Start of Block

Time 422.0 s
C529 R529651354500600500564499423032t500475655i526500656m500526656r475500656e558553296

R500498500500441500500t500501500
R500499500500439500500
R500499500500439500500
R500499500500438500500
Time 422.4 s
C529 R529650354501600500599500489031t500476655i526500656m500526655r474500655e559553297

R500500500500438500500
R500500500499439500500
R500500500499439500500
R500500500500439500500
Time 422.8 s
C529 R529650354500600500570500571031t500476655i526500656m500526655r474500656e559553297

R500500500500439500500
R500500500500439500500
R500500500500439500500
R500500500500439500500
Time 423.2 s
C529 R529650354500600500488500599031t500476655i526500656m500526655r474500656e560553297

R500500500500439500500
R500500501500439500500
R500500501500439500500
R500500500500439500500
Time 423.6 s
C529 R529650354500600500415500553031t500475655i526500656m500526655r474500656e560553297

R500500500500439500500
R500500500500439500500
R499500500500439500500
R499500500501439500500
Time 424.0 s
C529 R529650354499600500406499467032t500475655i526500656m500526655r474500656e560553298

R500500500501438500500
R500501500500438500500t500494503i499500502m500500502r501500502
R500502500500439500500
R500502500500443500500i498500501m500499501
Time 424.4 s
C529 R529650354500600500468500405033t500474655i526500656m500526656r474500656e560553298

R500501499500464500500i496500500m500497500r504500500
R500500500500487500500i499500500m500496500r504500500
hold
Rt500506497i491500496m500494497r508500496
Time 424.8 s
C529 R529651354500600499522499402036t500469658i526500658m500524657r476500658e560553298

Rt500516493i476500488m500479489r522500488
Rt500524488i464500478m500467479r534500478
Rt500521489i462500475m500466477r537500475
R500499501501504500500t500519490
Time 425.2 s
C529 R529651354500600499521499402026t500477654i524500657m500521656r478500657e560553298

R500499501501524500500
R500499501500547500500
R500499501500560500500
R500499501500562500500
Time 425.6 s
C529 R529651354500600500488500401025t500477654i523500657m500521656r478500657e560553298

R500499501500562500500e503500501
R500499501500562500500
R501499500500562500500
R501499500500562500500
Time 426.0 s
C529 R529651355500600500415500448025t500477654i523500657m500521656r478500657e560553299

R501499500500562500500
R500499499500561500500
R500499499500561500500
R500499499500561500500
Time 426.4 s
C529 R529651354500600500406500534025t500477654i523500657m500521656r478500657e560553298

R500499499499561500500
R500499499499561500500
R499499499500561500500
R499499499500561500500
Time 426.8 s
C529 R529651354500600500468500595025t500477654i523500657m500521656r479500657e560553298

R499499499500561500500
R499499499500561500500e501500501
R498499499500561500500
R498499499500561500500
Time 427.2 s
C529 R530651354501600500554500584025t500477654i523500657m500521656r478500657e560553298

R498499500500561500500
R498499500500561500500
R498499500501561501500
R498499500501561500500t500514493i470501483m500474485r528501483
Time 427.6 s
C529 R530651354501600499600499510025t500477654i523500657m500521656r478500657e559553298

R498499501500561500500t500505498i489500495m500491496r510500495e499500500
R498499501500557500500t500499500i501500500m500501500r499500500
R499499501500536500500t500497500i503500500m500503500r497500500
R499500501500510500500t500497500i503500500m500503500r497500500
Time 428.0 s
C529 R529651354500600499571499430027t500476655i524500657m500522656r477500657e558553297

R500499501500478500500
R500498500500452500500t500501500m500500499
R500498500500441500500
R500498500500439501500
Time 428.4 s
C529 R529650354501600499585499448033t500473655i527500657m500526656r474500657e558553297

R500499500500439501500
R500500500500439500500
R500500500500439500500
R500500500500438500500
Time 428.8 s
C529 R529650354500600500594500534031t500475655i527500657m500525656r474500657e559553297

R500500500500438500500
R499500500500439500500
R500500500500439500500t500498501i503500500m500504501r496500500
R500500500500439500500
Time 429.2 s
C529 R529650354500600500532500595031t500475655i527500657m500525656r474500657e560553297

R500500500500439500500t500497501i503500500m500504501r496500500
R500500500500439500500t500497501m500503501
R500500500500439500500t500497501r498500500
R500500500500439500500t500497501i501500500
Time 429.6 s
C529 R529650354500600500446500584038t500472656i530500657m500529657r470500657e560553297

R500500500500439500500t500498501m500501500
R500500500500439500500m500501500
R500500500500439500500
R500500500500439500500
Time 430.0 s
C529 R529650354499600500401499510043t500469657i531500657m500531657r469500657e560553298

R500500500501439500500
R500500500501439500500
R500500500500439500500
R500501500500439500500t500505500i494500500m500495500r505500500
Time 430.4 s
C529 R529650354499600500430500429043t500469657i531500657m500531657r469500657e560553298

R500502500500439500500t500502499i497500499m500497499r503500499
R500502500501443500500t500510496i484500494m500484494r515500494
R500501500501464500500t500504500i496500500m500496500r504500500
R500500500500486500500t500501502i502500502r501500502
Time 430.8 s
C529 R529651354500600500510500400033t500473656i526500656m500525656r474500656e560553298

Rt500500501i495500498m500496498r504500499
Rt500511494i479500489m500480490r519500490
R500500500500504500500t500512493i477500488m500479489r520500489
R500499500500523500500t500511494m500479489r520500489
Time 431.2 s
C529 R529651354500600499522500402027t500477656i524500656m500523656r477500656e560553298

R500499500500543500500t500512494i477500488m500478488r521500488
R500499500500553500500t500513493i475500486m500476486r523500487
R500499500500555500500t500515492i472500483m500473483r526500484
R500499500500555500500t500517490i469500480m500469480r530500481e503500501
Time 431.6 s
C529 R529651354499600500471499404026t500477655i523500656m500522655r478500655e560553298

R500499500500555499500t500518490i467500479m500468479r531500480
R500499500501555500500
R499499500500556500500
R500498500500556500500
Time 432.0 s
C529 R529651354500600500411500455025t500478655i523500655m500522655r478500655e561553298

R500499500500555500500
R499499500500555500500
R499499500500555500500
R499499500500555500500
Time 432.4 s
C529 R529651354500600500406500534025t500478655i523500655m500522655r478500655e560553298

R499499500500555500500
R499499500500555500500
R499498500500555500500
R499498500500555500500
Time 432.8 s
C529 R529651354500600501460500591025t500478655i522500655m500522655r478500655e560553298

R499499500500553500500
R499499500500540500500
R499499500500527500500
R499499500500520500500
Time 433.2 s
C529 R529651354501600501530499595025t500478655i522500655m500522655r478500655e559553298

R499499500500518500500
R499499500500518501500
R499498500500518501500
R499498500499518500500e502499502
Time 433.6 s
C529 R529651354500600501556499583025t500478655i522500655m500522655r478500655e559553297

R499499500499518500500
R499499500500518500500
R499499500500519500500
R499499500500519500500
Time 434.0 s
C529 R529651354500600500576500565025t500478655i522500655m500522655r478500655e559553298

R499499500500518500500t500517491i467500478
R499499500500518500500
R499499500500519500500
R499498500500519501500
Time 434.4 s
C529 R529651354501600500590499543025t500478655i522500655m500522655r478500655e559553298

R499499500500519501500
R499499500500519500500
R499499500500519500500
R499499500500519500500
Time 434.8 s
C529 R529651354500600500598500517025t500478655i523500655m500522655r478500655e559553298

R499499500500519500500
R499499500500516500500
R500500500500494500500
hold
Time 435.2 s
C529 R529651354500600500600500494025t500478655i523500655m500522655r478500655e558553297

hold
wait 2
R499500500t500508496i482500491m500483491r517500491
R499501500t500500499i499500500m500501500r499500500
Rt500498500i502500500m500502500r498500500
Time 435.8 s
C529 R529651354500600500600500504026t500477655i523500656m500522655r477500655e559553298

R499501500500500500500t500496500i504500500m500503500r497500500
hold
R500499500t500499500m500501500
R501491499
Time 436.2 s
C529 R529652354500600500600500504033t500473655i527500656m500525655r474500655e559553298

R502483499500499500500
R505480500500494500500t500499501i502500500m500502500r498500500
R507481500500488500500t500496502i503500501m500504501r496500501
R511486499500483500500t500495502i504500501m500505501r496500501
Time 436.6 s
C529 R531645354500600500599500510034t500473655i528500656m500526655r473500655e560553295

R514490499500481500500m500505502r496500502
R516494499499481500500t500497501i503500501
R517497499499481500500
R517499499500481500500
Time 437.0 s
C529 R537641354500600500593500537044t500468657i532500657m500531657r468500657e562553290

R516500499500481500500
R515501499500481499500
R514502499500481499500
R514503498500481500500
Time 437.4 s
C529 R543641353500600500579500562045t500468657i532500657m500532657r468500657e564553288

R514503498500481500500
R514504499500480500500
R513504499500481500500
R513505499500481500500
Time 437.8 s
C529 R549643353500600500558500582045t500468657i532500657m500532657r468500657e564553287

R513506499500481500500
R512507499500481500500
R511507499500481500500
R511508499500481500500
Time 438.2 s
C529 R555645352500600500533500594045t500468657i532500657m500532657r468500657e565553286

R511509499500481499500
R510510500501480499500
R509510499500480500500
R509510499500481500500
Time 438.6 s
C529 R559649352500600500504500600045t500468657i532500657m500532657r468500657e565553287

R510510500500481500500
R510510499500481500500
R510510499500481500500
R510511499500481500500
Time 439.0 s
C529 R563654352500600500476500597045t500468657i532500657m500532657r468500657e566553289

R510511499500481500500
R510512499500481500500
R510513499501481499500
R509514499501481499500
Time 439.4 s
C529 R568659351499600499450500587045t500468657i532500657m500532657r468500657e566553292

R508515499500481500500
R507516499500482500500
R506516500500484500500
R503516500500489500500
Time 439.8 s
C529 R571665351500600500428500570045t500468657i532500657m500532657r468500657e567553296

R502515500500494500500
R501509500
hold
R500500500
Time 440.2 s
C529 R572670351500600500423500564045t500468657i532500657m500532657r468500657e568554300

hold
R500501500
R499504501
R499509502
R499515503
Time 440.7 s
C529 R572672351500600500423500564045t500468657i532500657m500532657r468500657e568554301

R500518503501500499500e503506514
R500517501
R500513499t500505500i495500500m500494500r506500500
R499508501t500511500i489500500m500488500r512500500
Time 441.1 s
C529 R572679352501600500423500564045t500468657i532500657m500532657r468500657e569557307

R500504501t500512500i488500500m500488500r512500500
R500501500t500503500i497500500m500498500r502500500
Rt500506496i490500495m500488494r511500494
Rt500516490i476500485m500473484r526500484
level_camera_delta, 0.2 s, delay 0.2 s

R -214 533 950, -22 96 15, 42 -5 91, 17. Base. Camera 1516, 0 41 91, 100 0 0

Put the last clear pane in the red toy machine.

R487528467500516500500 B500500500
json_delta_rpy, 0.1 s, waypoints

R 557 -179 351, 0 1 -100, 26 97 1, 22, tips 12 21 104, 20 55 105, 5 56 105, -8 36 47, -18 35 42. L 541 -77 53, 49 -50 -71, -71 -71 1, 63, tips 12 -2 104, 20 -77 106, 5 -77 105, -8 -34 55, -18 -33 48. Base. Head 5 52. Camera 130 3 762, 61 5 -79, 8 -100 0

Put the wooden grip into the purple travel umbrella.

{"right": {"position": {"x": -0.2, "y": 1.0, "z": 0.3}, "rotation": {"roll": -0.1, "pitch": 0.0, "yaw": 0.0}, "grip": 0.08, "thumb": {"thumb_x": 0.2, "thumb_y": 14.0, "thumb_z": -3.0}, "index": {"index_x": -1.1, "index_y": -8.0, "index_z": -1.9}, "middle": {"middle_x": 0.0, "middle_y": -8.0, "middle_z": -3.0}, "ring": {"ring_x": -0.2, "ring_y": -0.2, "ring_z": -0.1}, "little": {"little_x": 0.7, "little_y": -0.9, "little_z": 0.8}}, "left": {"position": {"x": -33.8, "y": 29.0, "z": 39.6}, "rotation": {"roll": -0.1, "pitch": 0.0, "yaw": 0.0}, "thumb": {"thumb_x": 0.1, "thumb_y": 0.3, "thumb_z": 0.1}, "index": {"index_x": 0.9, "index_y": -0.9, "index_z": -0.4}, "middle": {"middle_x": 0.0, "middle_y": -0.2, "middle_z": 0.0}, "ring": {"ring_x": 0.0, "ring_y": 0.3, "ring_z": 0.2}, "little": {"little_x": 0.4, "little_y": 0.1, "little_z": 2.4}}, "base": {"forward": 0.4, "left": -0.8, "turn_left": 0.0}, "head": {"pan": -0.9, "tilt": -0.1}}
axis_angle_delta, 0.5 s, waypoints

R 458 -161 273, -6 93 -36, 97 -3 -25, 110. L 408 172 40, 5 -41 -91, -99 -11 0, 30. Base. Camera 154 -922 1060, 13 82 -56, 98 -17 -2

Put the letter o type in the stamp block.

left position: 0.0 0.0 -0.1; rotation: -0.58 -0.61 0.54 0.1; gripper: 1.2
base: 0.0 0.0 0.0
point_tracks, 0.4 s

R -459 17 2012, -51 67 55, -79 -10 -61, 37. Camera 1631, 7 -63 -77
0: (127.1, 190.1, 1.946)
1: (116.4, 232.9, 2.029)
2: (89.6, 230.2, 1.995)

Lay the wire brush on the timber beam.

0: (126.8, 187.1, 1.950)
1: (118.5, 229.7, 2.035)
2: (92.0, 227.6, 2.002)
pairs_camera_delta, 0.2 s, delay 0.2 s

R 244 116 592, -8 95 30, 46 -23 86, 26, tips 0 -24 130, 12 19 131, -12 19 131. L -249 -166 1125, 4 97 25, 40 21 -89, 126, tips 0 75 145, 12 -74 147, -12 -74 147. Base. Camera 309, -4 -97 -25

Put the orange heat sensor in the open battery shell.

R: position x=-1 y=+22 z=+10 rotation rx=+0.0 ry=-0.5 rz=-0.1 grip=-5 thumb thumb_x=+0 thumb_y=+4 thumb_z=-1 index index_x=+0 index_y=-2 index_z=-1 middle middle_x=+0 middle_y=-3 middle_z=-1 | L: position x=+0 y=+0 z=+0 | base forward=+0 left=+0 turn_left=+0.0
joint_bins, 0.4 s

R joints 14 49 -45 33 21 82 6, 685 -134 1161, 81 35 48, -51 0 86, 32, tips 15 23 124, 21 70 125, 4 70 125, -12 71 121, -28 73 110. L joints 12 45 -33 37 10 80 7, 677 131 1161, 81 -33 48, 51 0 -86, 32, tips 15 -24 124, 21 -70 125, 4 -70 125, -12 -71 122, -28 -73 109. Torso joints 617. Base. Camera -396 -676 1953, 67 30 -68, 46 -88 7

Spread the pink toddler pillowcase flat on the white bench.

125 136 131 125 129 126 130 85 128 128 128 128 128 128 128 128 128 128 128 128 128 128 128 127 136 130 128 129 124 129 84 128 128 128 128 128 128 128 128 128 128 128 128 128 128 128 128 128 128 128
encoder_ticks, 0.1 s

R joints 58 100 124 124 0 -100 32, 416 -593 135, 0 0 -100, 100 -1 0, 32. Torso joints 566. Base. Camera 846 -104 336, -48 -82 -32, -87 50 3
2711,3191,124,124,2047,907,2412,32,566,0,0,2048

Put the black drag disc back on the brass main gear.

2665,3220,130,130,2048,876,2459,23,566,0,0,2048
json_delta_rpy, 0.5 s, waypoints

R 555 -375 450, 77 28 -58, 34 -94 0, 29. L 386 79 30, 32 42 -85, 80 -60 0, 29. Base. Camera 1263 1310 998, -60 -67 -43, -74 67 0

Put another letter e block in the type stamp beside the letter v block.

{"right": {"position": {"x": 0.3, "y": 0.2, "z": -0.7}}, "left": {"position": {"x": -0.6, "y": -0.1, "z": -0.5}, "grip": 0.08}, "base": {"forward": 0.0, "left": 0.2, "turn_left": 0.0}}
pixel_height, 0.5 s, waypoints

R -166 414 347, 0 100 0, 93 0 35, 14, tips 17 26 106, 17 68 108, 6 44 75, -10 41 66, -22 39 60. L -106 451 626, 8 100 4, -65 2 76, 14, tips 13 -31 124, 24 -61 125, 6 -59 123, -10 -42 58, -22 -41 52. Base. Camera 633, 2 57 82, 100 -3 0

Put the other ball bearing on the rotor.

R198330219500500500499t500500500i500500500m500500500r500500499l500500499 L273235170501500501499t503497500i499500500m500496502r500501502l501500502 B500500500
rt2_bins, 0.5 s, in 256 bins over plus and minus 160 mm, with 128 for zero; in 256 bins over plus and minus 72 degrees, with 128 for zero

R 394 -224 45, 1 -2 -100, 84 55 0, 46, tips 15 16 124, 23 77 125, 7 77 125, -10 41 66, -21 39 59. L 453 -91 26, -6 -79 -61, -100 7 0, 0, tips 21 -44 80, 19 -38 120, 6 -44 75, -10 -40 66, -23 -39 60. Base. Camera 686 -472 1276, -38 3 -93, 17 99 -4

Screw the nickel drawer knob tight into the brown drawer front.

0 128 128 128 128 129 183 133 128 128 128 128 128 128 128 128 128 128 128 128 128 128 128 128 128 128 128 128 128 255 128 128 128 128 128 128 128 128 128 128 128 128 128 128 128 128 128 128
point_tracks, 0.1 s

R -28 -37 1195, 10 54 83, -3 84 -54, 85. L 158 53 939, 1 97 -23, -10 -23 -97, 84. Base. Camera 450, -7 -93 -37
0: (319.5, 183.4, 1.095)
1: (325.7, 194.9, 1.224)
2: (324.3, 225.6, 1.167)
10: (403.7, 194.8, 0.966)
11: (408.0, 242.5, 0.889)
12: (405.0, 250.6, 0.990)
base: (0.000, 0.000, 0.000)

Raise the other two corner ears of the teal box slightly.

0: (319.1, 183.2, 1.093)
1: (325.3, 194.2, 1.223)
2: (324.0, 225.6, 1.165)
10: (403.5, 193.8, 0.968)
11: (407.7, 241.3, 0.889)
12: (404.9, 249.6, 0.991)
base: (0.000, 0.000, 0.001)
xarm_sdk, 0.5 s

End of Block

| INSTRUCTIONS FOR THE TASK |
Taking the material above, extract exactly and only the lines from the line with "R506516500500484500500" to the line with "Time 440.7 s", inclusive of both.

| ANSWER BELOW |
R506516500500484500500
R503516500500489500500
Time 439.8 s
C529 R571665351500600500428500570045t500468657i532500657m500532657r468500657e567553296

R502515500500494500500
R501509500
hold
R500500500
Time 440.2 s
C529 R572670351500600500423500564045t500468657i532500657m500532657r468500657e568554300

hold
R500501500
R499504501
R499509502
R499515503
Time 440.7 s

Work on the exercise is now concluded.